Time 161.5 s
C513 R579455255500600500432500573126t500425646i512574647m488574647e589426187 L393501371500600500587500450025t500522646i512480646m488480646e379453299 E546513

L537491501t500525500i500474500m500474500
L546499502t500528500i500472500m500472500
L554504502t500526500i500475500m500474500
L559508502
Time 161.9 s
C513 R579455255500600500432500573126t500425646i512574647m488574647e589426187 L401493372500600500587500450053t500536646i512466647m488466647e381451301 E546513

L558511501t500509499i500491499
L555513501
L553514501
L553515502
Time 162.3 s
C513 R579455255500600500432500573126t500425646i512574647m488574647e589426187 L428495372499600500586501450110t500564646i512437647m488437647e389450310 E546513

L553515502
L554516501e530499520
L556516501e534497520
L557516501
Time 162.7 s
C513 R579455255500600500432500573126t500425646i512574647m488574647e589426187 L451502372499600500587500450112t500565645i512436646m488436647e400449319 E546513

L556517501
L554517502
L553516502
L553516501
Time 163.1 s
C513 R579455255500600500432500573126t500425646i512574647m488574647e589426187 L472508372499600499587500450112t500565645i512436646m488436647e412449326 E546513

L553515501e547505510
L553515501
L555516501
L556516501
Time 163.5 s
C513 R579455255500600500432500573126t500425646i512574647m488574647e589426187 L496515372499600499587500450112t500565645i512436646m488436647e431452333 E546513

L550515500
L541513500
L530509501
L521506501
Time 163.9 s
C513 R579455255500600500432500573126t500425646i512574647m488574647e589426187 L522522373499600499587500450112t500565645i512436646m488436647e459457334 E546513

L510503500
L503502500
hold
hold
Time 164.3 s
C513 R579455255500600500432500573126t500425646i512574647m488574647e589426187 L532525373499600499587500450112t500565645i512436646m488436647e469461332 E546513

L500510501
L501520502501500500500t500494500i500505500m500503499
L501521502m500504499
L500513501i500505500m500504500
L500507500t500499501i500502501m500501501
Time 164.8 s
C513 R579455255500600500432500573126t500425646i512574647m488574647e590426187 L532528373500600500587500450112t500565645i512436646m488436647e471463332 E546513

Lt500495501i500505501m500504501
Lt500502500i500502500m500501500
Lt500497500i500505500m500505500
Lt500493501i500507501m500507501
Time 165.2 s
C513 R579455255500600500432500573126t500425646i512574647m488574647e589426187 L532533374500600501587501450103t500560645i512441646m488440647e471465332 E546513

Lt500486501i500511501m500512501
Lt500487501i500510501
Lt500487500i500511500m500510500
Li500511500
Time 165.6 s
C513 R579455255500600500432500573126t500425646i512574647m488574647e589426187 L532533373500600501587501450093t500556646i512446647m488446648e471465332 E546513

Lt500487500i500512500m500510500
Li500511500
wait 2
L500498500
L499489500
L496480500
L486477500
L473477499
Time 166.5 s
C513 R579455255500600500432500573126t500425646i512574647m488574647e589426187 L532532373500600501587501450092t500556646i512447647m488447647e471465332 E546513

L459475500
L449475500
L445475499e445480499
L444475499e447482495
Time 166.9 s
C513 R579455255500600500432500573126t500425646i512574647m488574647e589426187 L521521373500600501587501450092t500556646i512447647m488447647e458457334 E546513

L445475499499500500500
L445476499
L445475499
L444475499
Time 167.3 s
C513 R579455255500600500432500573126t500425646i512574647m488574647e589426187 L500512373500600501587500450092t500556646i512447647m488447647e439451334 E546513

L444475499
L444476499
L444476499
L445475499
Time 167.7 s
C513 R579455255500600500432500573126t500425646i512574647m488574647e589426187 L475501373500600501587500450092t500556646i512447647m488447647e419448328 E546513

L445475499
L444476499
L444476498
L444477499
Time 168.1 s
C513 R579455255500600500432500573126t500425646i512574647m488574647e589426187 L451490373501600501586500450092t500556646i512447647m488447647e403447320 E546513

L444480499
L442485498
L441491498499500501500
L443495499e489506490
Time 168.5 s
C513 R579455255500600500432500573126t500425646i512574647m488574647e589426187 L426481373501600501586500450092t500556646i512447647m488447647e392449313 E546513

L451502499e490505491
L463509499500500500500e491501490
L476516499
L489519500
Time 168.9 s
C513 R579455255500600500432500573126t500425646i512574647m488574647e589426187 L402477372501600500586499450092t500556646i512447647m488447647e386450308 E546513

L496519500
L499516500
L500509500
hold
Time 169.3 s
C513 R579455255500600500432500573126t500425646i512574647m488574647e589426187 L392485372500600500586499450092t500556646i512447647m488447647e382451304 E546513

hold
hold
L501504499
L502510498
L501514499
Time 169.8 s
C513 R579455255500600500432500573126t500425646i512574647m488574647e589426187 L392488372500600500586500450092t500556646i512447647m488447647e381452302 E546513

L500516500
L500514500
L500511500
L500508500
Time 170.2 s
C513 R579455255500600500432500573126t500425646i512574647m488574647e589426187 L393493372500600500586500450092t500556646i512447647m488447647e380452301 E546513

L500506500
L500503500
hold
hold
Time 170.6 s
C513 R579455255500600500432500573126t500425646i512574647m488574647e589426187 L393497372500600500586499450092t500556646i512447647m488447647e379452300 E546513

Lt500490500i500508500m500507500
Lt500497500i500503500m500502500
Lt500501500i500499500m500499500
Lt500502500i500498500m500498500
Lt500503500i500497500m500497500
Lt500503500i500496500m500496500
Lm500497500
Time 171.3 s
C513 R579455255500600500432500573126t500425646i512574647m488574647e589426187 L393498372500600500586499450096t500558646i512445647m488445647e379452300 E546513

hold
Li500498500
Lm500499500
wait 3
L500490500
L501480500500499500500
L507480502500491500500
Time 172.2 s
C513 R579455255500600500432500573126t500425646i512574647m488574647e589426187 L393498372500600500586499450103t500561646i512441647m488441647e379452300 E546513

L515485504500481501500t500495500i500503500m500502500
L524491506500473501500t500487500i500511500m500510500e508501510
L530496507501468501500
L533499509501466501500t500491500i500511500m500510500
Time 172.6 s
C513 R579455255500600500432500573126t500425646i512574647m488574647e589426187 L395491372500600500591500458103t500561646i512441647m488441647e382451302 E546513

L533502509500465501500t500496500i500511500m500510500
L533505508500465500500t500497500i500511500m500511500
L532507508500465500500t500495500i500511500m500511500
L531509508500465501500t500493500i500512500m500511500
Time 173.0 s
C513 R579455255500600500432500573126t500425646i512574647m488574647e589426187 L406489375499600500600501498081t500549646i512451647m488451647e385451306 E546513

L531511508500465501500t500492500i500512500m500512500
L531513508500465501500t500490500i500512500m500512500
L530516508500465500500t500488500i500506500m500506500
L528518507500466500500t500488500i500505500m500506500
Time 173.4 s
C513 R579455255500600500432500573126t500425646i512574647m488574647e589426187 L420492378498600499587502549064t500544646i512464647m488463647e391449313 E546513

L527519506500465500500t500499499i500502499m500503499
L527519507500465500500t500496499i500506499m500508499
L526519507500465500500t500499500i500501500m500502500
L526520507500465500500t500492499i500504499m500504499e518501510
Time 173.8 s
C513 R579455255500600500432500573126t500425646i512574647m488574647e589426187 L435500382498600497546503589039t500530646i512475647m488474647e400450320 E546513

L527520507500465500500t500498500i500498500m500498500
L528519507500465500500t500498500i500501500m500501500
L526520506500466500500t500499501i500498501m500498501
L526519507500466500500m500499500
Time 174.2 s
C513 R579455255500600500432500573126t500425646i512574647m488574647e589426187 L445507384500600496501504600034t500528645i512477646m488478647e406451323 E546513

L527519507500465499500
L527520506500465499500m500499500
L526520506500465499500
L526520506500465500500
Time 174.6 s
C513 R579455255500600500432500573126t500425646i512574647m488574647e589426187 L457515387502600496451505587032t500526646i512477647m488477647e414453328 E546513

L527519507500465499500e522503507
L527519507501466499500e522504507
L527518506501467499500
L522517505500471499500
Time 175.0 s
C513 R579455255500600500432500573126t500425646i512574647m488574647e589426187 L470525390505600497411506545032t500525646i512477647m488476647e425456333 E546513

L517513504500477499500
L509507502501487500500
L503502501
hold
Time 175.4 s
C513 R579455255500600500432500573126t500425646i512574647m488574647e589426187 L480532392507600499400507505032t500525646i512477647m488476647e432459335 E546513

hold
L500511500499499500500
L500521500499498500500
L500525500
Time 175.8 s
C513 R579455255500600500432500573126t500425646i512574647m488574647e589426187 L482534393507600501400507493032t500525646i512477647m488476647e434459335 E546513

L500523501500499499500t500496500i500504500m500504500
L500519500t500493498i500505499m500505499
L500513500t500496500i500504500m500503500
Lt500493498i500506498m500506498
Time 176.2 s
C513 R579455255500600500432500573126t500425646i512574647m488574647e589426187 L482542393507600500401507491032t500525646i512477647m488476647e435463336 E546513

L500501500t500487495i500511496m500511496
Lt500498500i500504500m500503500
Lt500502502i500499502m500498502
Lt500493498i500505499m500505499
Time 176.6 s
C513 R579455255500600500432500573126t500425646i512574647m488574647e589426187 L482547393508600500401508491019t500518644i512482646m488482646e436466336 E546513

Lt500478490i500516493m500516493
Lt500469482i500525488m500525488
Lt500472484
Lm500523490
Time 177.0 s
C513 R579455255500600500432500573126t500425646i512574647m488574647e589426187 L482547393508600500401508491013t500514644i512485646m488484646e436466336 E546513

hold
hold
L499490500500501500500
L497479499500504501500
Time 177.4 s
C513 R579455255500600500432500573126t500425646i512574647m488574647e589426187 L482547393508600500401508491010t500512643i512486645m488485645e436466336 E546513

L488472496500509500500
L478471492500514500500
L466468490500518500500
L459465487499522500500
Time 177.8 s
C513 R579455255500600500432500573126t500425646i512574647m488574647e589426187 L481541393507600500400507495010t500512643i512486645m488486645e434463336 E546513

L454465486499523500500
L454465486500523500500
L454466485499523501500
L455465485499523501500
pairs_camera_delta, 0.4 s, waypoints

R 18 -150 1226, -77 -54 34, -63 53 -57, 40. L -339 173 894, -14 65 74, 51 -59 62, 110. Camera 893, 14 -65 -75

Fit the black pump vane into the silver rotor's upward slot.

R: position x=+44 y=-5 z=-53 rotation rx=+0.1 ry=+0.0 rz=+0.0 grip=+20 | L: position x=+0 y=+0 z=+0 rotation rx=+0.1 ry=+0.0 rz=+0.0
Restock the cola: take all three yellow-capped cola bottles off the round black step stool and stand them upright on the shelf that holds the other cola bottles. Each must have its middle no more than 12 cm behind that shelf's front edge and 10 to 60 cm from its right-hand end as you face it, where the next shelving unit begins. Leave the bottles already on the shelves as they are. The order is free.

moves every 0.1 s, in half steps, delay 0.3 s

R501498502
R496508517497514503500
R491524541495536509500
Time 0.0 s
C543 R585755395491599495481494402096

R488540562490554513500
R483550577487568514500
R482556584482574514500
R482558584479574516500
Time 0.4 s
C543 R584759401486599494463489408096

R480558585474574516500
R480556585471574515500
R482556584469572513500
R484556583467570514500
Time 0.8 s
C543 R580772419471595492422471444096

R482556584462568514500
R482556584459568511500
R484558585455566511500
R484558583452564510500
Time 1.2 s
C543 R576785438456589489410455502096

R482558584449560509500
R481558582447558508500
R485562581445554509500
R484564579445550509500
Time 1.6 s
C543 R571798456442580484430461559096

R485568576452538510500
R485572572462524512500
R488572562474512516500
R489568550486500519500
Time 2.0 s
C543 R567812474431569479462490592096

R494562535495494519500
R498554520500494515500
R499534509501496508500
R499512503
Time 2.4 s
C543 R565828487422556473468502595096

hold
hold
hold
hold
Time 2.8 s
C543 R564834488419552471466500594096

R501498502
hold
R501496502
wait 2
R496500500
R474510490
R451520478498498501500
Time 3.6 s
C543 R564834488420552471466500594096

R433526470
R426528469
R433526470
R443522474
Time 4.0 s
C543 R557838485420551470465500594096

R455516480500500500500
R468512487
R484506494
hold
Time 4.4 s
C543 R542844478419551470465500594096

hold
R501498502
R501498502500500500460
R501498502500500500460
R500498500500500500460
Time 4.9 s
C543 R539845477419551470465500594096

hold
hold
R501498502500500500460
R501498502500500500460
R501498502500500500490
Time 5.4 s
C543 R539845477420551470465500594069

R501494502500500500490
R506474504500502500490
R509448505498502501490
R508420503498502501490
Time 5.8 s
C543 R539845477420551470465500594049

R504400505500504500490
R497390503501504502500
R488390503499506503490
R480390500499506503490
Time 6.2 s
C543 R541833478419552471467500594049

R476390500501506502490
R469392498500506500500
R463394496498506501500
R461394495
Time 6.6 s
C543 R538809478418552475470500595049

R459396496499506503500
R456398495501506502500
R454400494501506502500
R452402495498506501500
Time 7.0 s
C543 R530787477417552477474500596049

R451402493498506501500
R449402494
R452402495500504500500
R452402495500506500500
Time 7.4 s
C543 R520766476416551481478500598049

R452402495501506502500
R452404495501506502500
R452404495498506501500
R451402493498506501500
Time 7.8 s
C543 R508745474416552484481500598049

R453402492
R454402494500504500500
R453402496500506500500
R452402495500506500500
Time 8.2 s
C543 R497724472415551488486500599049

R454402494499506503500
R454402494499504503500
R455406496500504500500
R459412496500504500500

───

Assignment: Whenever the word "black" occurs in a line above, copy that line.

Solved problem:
Fit the black pump vane into the silver rotor's upward slot.
Restock the cola: take all three yellow-capped cola bottles off the round black step stool and stand them upright on the shelf that holds the other cola bottles. Each must have its middle no more than 12 cm behind that shelf's front edge and 10 to 60 cm from its right-hand end as you face it, where the next shelving unit begins. Leave the bottles already on the shelves as they are. The order is free.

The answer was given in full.